Donald Trump did not invent this worldview. He exposed it. By referring to entire regions as “shithole countries,” by signing executive orders barring entry to people from predominantly Muslim nations, by ranking countries and peoples according to desirability, Trump did not depart from Western logic—he articulated it without shame. He stripped Western power of its diplomatic camouflage. Trump was not an aberration. He was a disclosure. He said aloud what had long been practiced quietly: that the world is a gated system, and equality was never part of the blueprint.

History offers abundant confirmation. The 2003 invasion of Iraq was justified through claims of weapons of mass destruction later dismantled by official investigations and intelligence reviews. A sovereign state was destroyed, hundreds of thousands of lives were lost, and an entire region was plunged into long-term instability. Yet no sanctions regime targeted the architects of this war. No international tribunal summoned them. No collective punishment followed. The explanation is structural: when violence emanates from the center of power, it is reframed as error, miscalculation, or tragic necessity. When it emanates from the periphery, it is criminalized, moralized, and punished.

Nowhere is this asymmetry more glaring than in Palestine. For decades, occupation, settlement expansion, siege, and collective punishment have been documented, condemned, and declared illegal under international law. United Nations resolutions exist. Legal opinions exist. The facts are not disputed. And yet accountability never arrives. Law is invoked ceremonially, then suspended indefinitely. Alignment overrides legality. Identity eclipses justice. The violence of a “civilized ally” is contextualized and absorbed, while the suffering of the colonized is managed, not resolved.

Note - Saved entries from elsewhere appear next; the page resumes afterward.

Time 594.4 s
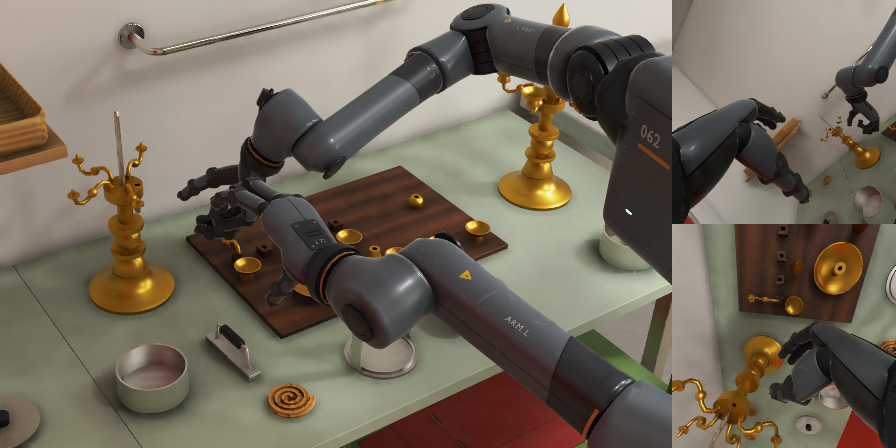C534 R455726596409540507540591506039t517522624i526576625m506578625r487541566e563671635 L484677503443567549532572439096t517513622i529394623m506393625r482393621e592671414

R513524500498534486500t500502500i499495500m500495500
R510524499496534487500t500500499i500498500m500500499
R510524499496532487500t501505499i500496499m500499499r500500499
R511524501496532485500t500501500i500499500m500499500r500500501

This hierarchy does not end with bombs and borders; it extends to empathy itself. When war erupted in Ukraine, Europe responded with unprecedented speed and generosity. Borders opened. Temporary protection was activated. Refugees were welcomed with dignity, housing, and legal security. This response was humane and necessary. But it also exposed a disturbing contrast. Why is such urgency not universal? Why are refugees from the Middle East and Africa subjected to detention, suspicion, pushbacks, and bureaucratic humiliation? Why are some displaced people framed as neighbors, while others are framed as threats? The answer lies not in capacity, but in perception. Those who resemble the dominant self pass through the front door of empathy. Those who do not are redirected into the machinery of fear.

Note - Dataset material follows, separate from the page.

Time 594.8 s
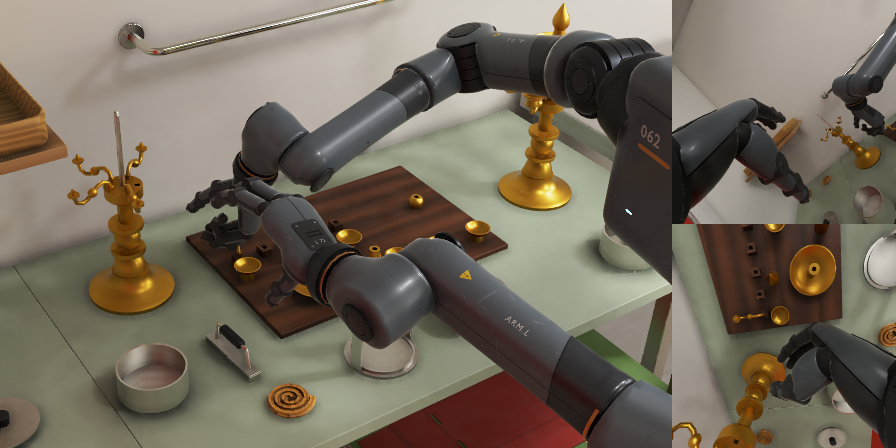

The Mediterranean Sea stands as a vast, silent indictment of this moral order. Thousands drown each year attempting to cross into Europe, their deaths catalogued under the antiseptic label of “irregular migration.” Language here becomes an accomplice. It kills first through policy, then through abstraction. If these bodies belonged to the correct demographic, emergency summits would follow, naval corridors would be activated, and solemn vows would be issued. Instead, the sea absorbs them, and the system moves on.

Climate injustice completes the picture. The industrialized West bears primary historical responsibility for global carbon emissions. The data is clear and uncontested. Yet the most severe consequences—droughts, floods, desertification, food insecurity—fall overwhelmingly on the Global South. Even when responsibility is acknowledged rhetorically, accountability is postponed indefinitely. Aid replaces reparations. Sympathy substitutes for justice. Those who engineered the crisis recast themselves as its moral managers, lecturing the victims on adaptation and resilience.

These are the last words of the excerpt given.